The Edge Lite is their entry level option. It’s 17 kg so slightly heavier than the Elite Liberty and Match Mate Rookie, but for that you get some great features.

It has amazing ball capacity (up to 200 balls) and it has options for spin, speed and feed (interval) rates. It also has an oscillation option, to move you side to side and for practicing overheads and volleys. Therefore it’s great for beginners and for intermediate players too, so it’s a machine which should last you a while.

Pros

  • Excellent ball capacity – 200 balls
  • Good for beginners and intermediate players
  • Options to practice receiving different speeds and spin
  • Oscillation option – practice moving side to side, volleys and overheads

Cons

  • A sizable additional fee if you want a remote control
  • Recharging takes up to 10 hours
  • Only 2 hours battery life
  • No programmable drills

9. Spinshot Lite Tennis Training Machine

Click image for latest price

  • For: Players on a Budget

Althought this model doesn’t have the settings and features of the Spinshot Plus-2 or Spinshot Pro, it’s still a good option if you’re a beginner.

It essentially allows you to practice the same shot over and over again.
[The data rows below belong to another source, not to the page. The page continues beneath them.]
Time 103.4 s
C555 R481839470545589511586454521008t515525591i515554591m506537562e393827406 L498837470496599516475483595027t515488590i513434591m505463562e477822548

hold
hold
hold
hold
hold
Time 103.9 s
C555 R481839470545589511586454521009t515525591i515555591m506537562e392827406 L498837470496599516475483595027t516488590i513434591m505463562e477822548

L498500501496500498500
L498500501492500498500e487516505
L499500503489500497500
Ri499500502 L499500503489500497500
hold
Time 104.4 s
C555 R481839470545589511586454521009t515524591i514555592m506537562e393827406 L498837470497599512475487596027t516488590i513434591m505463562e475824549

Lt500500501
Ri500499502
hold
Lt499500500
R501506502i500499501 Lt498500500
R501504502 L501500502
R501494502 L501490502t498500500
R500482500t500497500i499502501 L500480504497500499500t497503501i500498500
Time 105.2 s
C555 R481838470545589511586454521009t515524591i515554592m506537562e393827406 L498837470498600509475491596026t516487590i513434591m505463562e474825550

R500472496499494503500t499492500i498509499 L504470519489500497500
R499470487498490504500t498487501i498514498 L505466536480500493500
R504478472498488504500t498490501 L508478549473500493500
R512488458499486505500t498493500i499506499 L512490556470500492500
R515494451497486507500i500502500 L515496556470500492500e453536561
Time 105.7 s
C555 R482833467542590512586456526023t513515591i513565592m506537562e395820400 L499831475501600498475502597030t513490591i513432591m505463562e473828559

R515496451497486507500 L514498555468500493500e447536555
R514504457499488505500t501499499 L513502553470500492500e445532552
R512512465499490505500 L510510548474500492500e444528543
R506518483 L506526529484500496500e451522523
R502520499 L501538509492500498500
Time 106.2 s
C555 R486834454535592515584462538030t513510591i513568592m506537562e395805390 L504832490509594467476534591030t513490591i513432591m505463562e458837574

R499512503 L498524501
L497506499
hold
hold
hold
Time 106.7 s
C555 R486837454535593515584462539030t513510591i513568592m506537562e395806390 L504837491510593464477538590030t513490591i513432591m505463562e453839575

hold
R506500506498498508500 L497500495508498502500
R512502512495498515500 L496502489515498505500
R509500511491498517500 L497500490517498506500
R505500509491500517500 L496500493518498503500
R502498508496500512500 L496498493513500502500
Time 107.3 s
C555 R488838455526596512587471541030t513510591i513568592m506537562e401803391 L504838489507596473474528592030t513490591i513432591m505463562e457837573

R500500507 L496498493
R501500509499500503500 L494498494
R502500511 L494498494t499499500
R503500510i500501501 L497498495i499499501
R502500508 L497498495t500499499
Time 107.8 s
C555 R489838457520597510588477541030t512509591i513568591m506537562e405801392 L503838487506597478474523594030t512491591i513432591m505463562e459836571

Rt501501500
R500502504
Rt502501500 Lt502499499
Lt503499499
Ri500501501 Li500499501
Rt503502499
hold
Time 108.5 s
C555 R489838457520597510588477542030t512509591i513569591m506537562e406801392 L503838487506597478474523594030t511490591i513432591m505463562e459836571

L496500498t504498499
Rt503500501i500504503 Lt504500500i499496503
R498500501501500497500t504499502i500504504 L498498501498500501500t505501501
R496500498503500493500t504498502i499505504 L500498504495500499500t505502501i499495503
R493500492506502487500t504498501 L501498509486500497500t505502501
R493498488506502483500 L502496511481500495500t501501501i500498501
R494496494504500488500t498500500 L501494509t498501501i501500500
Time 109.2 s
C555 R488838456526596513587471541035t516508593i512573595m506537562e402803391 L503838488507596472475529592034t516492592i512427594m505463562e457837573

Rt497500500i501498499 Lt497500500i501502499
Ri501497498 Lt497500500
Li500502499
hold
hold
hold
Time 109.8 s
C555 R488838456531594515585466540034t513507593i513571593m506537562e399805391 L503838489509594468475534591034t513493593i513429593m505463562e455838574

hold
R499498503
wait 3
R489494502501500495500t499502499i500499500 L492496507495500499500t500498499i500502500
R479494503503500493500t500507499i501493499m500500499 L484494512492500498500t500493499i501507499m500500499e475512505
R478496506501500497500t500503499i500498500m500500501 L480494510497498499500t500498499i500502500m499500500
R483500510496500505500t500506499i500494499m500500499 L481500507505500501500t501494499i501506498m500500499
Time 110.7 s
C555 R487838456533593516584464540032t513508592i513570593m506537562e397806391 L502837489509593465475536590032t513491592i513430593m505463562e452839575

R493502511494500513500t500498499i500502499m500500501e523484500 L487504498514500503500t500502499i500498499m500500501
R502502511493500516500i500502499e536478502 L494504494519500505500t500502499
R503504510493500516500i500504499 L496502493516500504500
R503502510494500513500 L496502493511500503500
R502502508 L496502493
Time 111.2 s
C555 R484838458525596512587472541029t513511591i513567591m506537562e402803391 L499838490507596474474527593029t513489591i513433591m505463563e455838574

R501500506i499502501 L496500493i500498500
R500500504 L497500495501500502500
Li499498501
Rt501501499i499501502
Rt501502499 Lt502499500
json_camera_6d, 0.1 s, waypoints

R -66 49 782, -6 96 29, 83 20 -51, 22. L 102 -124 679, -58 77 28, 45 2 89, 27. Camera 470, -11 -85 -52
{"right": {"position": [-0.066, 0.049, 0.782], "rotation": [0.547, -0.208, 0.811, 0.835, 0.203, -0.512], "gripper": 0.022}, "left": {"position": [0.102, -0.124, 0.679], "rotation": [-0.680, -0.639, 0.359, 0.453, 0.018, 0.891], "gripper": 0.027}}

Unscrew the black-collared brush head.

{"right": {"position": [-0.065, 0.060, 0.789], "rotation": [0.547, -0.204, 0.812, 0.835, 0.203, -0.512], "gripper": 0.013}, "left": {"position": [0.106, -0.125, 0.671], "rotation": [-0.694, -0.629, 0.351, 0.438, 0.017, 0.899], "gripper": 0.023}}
The only options you have are the speed of the ball, and how quickly you’d like to receive them.

One big advantage of the Spinshot Lite over the more expensive models, is the weight. It’s a mere 10kg, which makes it extremely portable, and a good option for junior players.

Pros

  • Good battery life – 5 to 7 hours
  • Lightweight and easy to carry – Just 10kg

Cons

  • Takes 8-15 hours to fully charge
  • Small ball capacity – Just 40 to 50 balls
  • No oscillation or spin, just a simple ball feeder with only 2 variables; speed and frequency rate.
  • No programmable drills
  • No remote control, or phone apps

10. Easy Toss Machine

Easy Toss Machine close up
  • For: Beginners on a budget

The Easy Toss Machine is one of the cheapest ball machines you can buy. It is very lightweight, and small which means it’s very portable and easy to move around the court to practice different shots.

Ball capacity is limited to only 16 balls, and you only get one type of feed.

It’s really best suited for junior players, but you can still use it if you’re a beginner of if you’re learning a particular ground stroke and want to break things down to the basics.

Pros

  • Lightweight – only around 6kg
  • Great battery life – around 8 hours

Cons

  • Small ball capacity – only 16 balls
  • No oscillation or spin – only one type of feed
  • No remote control

Bottom Line

Tennis ball machines come with a whole range of different features, but it is a sizable purchase.

So you should think carefully about which features are important to develop your game.

If you’re a beginner you probably don’t need to worry about facing all the different spins, speeds and angles to begin with, but rather just work on the basic technique for hitting your forehand and backhand groundstrokes, along with your volleys.

As you progress though, you will likely need to face more difficult feeds with different spins and speed.

However, if you’re an intermediate or advanced player with fairly solid groundstrokes, you need a machine which will give you more challenging shots straight away, to replicate more what you’ll face in a match.